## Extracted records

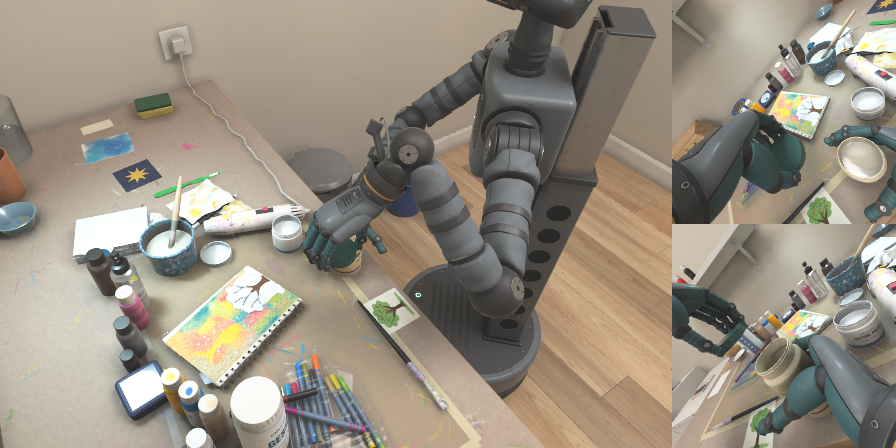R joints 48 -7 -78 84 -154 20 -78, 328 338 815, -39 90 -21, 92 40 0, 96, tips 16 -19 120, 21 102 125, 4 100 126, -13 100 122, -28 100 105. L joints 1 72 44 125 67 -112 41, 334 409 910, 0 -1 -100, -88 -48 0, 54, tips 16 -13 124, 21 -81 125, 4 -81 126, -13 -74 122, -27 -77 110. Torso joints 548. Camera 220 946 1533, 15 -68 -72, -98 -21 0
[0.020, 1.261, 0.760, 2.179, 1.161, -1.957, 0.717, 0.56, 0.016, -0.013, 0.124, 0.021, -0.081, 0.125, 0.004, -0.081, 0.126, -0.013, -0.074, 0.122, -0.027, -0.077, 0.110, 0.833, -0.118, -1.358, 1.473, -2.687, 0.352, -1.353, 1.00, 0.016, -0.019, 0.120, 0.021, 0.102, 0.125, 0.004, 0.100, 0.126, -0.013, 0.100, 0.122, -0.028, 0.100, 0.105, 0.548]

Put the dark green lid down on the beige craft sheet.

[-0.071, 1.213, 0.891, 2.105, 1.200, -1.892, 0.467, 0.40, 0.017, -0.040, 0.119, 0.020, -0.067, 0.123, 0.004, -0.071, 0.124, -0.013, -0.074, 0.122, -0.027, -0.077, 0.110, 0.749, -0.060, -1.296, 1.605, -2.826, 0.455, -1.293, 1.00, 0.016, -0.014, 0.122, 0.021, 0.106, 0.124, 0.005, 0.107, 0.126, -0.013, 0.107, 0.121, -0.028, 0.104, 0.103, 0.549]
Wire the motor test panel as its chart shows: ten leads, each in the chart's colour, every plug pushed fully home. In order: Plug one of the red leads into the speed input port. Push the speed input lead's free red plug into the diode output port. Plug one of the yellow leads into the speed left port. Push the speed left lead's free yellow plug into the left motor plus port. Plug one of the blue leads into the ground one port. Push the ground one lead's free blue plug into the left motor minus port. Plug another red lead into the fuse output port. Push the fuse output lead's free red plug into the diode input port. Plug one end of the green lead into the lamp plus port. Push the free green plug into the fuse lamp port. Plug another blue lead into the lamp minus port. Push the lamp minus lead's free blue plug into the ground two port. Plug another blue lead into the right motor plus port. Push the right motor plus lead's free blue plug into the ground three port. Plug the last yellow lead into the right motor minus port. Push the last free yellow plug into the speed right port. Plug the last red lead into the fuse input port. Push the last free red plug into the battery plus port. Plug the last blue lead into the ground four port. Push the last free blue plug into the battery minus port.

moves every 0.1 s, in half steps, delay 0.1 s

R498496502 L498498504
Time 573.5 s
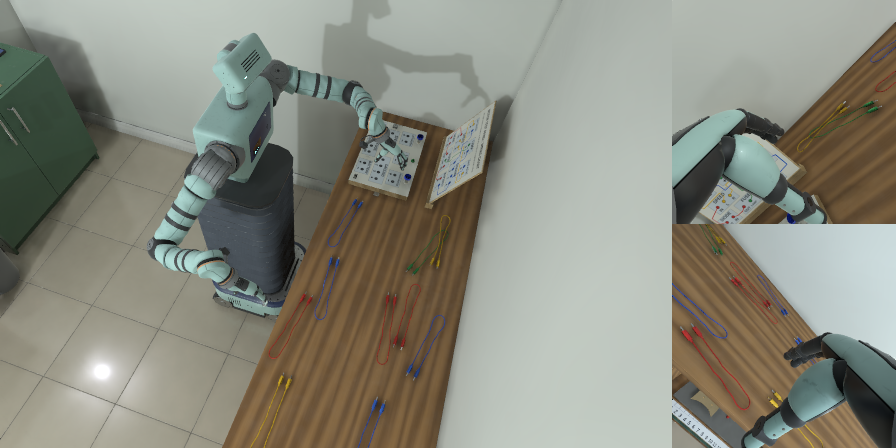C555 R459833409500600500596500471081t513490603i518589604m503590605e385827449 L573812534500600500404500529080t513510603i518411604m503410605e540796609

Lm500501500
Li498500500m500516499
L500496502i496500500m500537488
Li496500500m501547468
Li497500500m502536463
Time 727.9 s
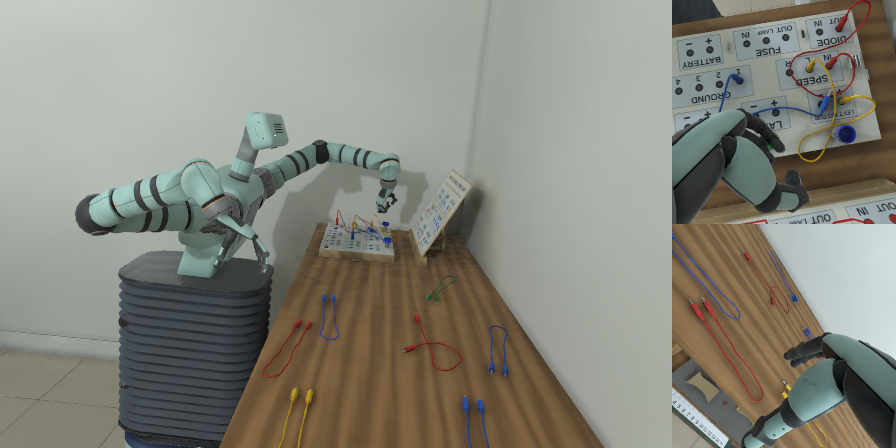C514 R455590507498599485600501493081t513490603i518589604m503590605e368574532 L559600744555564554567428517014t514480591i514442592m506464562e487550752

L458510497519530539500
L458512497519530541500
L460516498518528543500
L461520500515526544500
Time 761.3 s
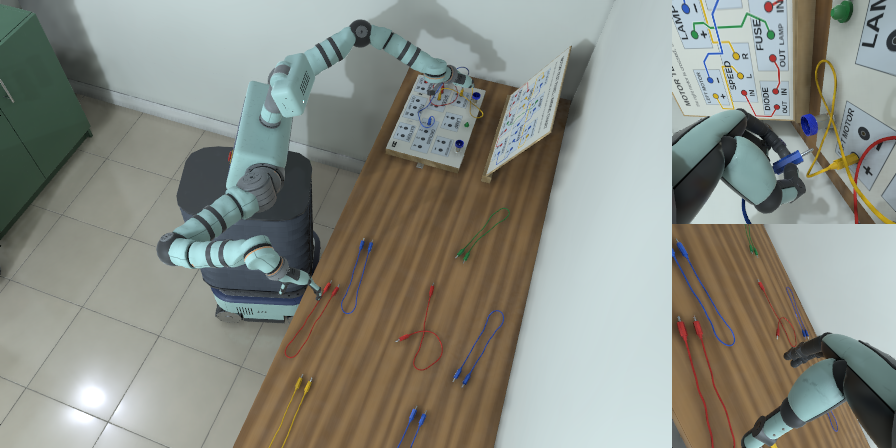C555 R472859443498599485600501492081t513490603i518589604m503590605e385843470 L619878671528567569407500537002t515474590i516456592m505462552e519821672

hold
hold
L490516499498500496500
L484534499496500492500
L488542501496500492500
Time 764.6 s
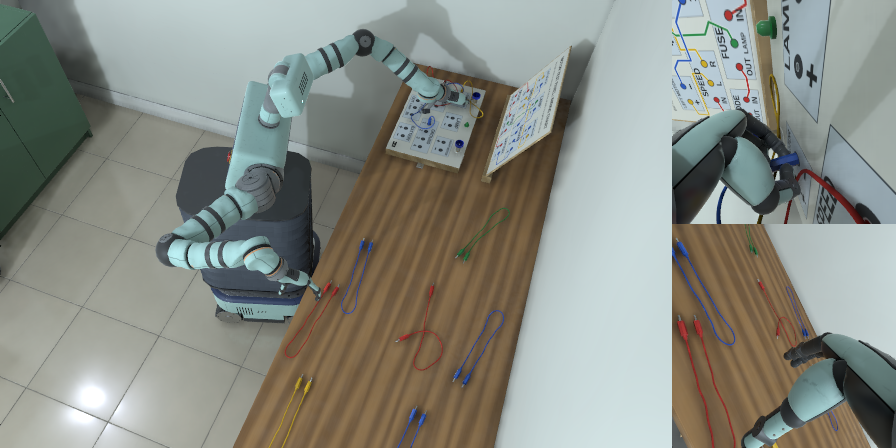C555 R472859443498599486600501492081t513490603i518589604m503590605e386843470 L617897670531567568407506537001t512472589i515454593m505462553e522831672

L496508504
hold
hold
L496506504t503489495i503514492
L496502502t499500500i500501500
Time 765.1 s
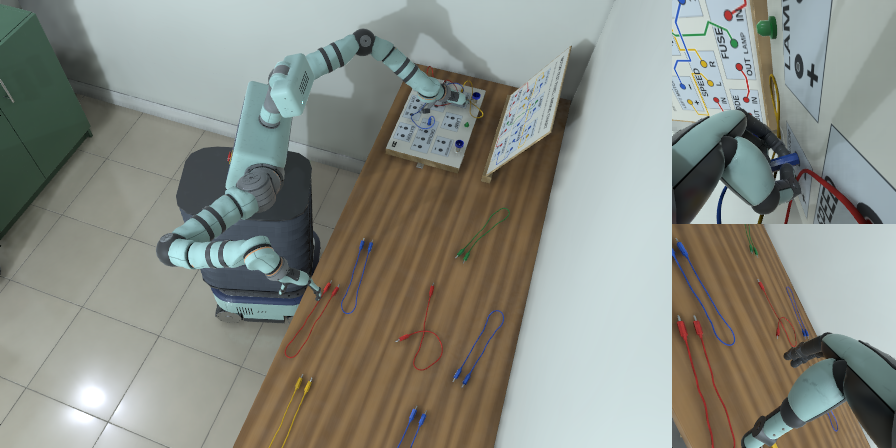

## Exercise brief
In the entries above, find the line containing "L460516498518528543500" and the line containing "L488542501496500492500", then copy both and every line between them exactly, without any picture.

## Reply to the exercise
L460516498518528543500
L461520500515526544500
Time 761.3 s
C555 R472859443498599485600501492081t513490603i518589604m503590605e385843470 L619878671528567569407500537002t515474590i516456592m505462552e519821672

hold
hold
L490516499498500496500
L484534499496500492500
L488542501496500492500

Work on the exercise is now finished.